Did this make any sense at all?
Comments
I am also on Facebook, mostly as a link to my college aged daughter away at school. It is the quickest way to reach her because she rarely uses email.
I post very general items of note. I never have in my status that I am out of town or out *in* town.
I do not join any of the 3rd party applications, it's another way for more people to have access to your personal info.
Keep it light, use it as a meet and greet and remember that you don't have to fill in all the Facebook blanks.
I'm curious to see how you come to like it or dislike it!
Karen
I, too, have a Facebook account. I am very careful (at least I think I am) and am reluctant to "branch" out to the masses.
word verification: ganco - a square peg in a round hole
I joined to help keep in touch with my kids, but, unfortunately, one doesn't have internet and the other doesn't like facebook. The one who uses facebook keeps in touch all the time anyway.
So far, Facebook is a total waste of time for me. And it won't even open this evening anyway.
As for what I put out - firstly I keep my 'friends' to my real friends, secondly I do not use the status or any of the extra applications on offer. I am really pleased with the benefits and just do a quick check-in every day.

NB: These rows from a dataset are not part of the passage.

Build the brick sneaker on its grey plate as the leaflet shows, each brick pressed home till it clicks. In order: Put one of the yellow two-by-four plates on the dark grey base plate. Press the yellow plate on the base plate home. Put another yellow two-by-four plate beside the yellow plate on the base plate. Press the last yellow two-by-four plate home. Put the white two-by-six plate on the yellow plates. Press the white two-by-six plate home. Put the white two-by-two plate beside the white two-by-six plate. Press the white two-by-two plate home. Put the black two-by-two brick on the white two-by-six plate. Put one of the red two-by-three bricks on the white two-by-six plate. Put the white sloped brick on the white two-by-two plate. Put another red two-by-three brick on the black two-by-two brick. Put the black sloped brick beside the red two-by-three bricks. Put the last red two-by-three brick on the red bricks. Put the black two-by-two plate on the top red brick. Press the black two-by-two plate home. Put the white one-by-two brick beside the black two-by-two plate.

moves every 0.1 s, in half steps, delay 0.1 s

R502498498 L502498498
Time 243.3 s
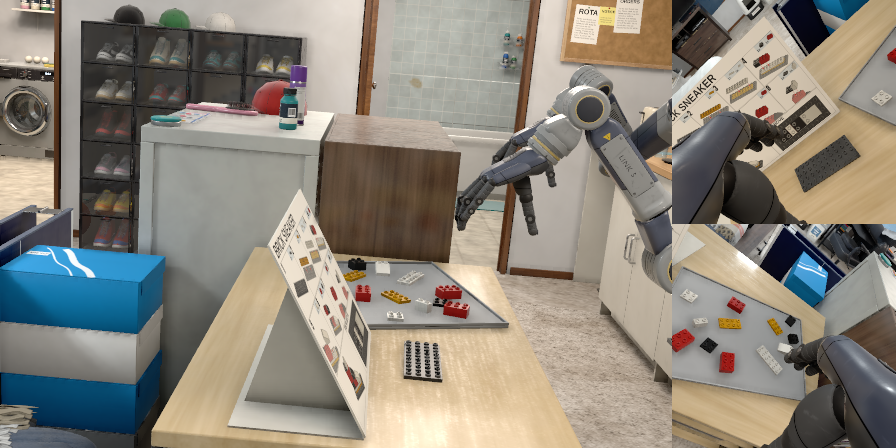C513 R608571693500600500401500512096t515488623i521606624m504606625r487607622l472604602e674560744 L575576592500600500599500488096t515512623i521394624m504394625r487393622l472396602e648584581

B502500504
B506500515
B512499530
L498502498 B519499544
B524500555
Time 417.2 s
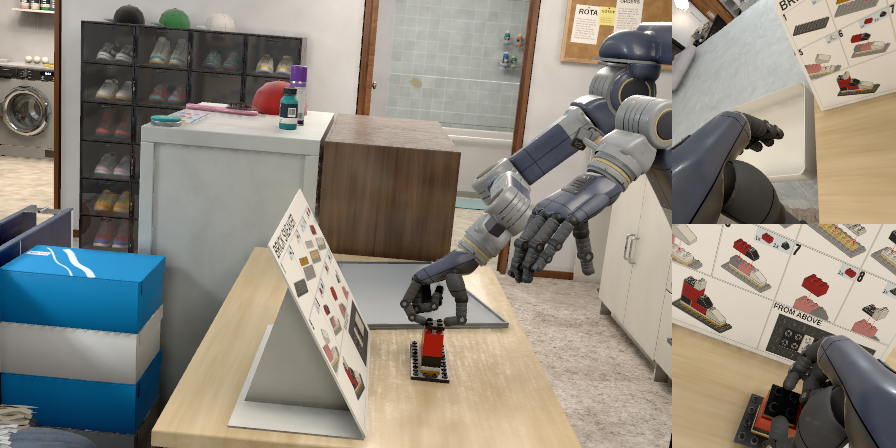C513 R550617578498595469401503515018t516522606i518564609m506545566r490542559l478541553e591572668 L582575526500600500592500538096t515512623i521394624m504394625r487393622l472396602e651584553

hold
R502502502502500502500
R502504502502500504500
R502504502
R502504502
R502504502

When I get a blog, and I intend to, it will be about my quilting experiences, no politics, no religion and as little as possible about family/pets. I think one needs to protect oneself in a disciplined way in order to use technology rather than be used by it.
(word vfy: forepick - I'm not even going to explain this!)

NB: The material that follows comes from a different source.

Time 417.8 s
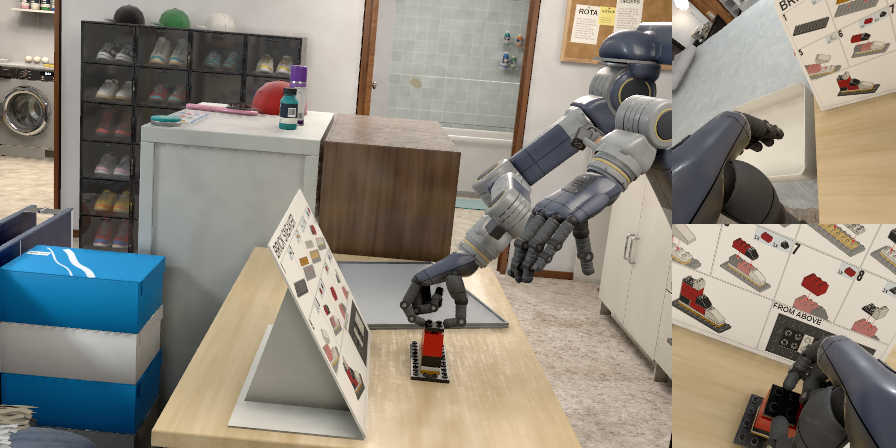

I had the same reservations about facebook - I joined it because it connects me with my nieces and nephews who live in various places across the country. I am pretty careful what I write about on both my blog and on facebook- but so far its been nice to have some connections with parts of our family.
It is a hard decision how far one puts themselves out in blogland but in the end you have to do the things you feel the most comfortable with- if it feels wrong to me as a writer then I won't do it.
Regards,
Anna
My #2 son uses Facebook to communicate with #1 son who is away at school. I asked #2 the other day if he thought #1 would let me on as a friend, and his response was "Seriously Mom?"

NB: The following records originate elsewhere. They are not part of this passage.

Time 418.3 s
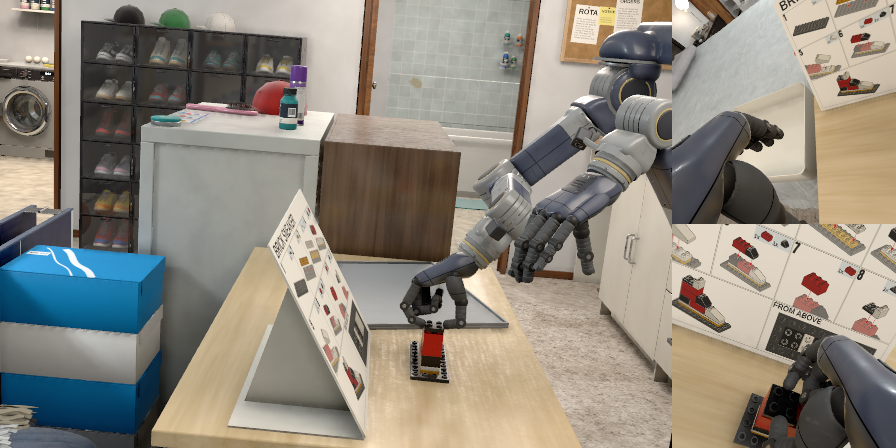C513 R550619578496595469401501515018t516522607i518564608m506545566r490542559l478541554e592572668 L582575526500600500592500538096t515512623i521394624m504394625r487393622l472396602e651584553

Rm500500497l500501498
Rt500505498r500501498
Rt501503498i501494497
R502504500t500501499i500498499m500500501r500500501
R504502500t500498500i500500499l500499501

He is offended that all of us 'old' people are stepping over our boundaries. I just had to laugh. Meanwhile, I'm still e-mailing and calling #1. =)
I can understand how you feel regarding Facebook but I still commend you for challenging yourself in new media. As long as you are aware and control how much info you publish, you will be fine.
I am also a member of Facebook; also due to work associates; however, I have found that I've been able to reconnect with old friends from college and have met some new acquaintances - stretching my limited NJ boundaries!
I wish you good luck in this endeavor and at least you gave it a try! :D
Nancy
My extended family is large and if not for facebook I would never know what they are up to. My Prep School class had only 125 students and after trying to locate them through many different venues I joined Facebook and have found almost half of them, it's amazing!
What was not amazing was when I started receiving all these weird "gifts" and request. So guess what? I just press "ignore" and I'm done. I don't accept friend invitations from people I don't know personally (Pat Sloan being the only exception)and I really like it. I think, like my blog, it serves it's purpose. In my case, to reconnect with family and friends... I think you have to take what you like and leave what you don't. If I want to know what my quilting buddies are doing I read their blogs, I don't hunt them down on Facebook, that's just plain weird! My cousins don't quilt; why would they read my blog? But they would love to see pics of my Prince...so I share them there, and it makes me feel as if we're really not that far away. Just my two cents. Love your blog too. You're so insightful! =)
And for some reason I kind of like my compartments.